На второй день он позвонил мне и, как-то запинаясь, что вовсе не похоже на него, просил, если у меня есть время, зайти. Встреча была неловкой, хотя Валя очень старалась, чтобы разговор пошел. Даже, наверное к перемене погоды, сама принесла выпить, поглядев с опаской на мужа. Но Валера отодвинул рюмку.
Заговорил он как-то ненатурально, взглядывая искоса:
— Да, старикашечка, прошибла старика слеза, да-а. Ради этих слез можно было поскитаться по градам и весям. Не ожидал от себя, думал, все пересохло, нет, нашлись внутренние резервы.
Я подумал, что надо высказать то, в чем я считал себя виновным, и уйти.
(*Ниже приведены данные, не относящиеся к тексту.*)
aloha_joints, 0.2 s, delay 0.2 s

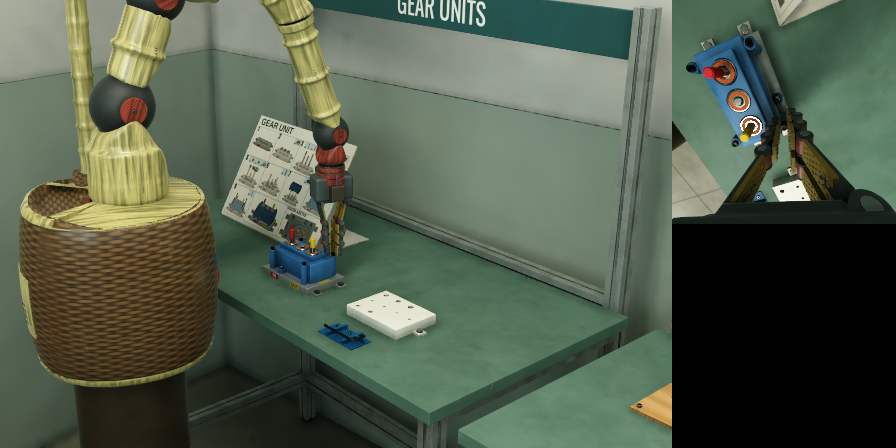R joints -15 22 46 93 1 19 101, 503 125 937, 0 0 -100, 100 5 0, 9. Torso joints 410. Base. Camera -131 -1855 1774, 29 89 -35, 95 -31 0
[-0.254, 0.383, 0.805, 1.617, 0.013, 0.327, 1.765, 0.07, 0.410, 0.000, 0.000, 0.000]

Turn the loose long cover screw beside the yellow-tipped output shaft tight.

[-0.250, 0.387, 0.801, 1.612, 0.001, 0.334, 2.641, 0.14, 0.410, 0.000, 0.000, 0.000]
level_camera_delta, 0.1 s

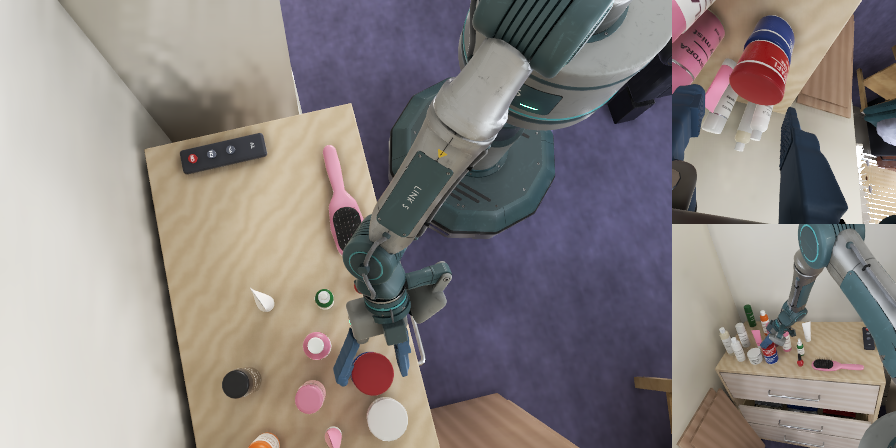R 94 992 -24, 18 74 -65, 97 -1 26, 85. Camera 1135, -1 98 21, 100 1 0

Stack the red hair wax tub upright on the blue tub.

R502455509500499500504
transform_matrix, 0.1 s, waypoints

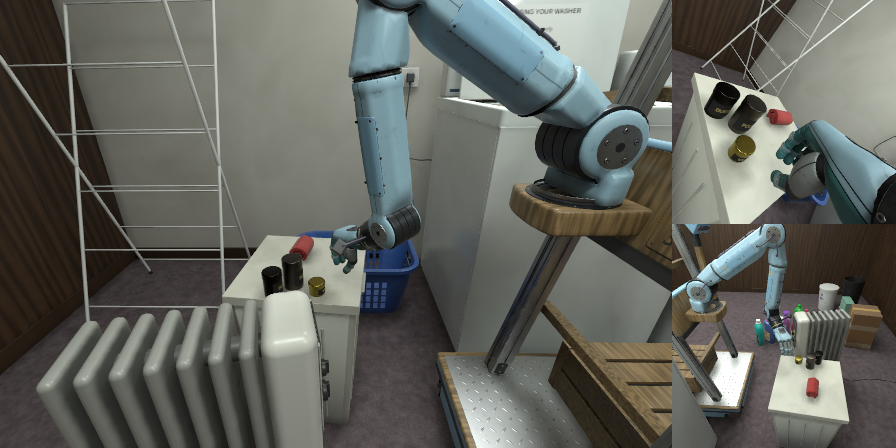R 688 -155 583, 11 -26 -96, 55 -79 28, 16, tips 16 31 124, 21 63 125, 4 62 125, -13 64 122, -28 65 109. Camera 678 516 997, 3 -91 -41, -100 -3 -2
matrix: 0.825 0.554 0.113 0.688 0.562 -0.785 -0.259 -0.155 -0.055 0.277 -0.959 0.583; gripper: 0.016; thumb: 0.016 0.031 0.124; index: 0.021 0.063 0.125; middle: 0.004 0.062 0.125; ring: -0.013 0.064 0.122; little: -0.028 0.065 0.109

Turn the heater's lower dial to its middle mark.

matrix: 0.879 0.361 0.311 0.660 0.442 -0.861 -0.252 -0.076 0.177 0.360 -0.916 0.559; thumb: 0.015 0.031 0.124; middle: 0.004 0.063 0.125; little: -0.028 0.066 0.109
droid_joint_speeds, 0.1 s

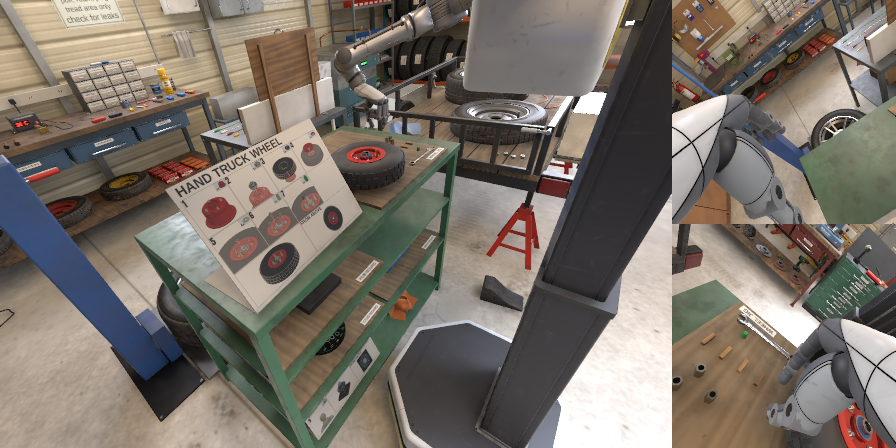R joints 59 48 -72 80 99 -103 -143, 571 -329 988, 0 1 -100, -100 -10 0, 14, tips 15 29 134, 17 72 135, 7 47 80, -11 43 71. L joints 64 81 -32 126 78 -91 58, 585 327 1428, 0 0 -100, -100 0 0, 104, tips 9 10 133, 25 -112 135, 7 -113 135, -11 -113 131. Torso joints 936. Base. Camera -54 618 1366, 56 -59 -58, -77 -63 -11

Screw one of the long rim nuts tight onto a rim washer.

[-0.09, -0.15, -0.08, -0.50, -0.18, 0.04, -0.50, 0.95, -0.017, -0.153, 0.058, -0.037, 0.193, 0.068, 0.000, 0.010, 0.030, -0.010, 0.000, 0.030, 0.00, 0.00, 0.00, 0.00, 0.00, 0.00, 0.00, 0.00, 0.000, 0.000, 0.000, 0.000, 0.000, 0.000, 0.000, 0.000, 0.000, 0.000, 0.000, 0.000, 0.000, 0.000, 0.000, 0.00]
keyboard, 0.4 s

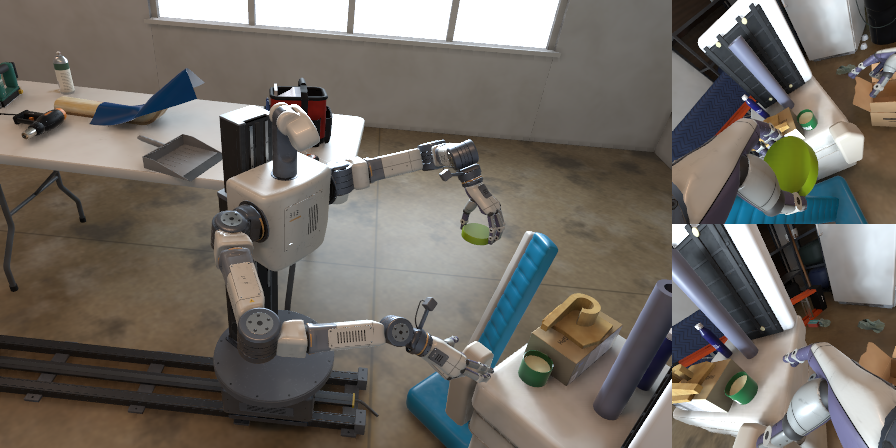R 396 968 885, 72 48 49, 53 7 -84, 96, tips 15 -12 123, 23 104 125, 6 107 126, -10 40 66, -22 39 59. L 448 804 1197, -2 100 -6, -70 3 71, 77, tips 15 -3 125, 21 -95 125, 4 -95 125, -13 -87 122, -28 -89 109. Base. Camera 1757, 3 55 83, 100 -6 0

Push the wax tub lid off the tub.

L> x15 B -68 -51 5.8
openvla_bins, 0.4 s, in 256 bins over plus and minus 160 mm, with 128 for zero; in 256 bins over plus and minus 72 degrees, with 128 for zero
— Тут я, тебя не было, с Линой грубо говорил. Я не знал, что ты сам отдал ей работы, а она сказала об этом не сразу.
— Плевать!
— Плевать что? Что работы отдал или что говорил грубо?
— Конечно, плевать!
— И с Митей, я думаю, у меня разлажены отношения. Он, может быть, ждал, что я что-то о повести скажу, а она мне не понравилась.
— А.
— Ты видел его?
— По телефону говорил.
— А он… он сказал, что твои работы выставил, выдав за свои?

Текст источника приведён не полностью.